Editor's Note: Welcome to this holiday edition of Forcepoint Security News—curated news meant to provide a quick look at what's happening around the cybersecurity industry. Lots of recent activity!
Forcepoint Security News
Password manager company LastPass has confirmed that its customers' encrypted password vaults, which store passwords and other secrets, were stolen in a data breach earlier this year. The intruders used cloud storage keys stolen from a LastPass employee to take a copy of a backup of customer vault data, which is stored in a proprietary binary format containing both encrypted and unencrypted data. The vaults are encrypted and can only be unlocked with a customer's master password, but LastPass has warned that the attackers "may attempt to use brute force to guess your master password and decrypt the copies of vault data they took." The cybercriminals also took customer data including names, email addresses, phone numbers, and some billing information.
Okta, a provider of authentication services and Identity and Access Management solutions, has reported that its private GitHub repositories were hacked earlier this month. GitHub alerted Okta to suspicious access to its code repositories, and upon investigation, Okta found that the access had been used to copy its code. However, the hackers did not gain unauthorized access to the Okta service or customer data. The incident appears to be relevant to Okta's Workforce Identity Cloud code repositories, but not its Auth0 Customer Identity Cloud product. Okta has placed temporary restrictions on access to its GitHub repositories, suspended GitHub integrations with third-party applications, rotated GitHub credentials, and notified law enforcement. It does not anticipate any disruption to its business or its ability to service customers as a result of the event.

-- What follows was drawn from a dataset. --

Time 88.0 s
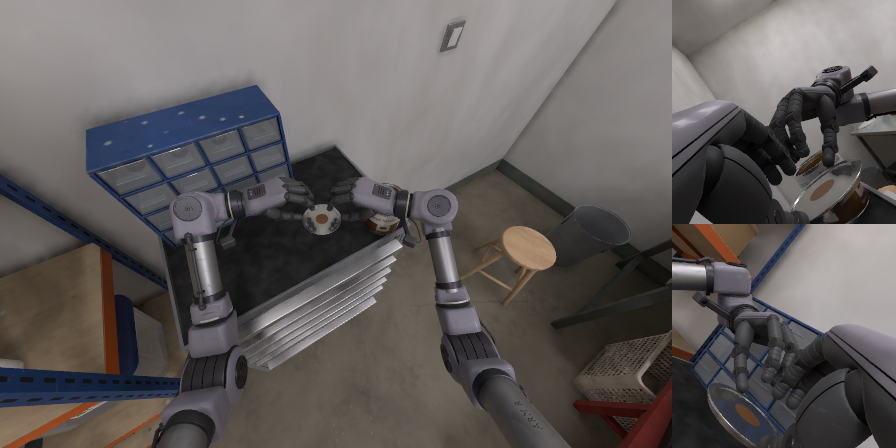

The US Department of Justice (DOJ) has seized 48 internet domains and charged six individuals for their involvement in running “booter” or “stresser” platforms that allow anyone to easily conduct distributed denial of service (DDoS) attacks. These online platforms allow threat actors to pay for DDoS attacks on websites and internet-connected devices, by registering an account and depositing cryptocurrency. The platforms, which often claim to be used for legitimate testing of web services and servers, are widely promoted on hacker forums and criminal marketplaces, and are used to conduct DDoS attacks on victim computers without authorization. As part of Operation PowerOFF, an international effort against DDoS platforms, the FBI and other law enforcement agencies are seizing 48 internet domains for stressor and booter platforms worldwide. In addition, the FBI, the UK’s National Crime Agency and the Netherlands Police are displaying ads in search engines when people search for booter services, offering information on how to use cyber skills legally.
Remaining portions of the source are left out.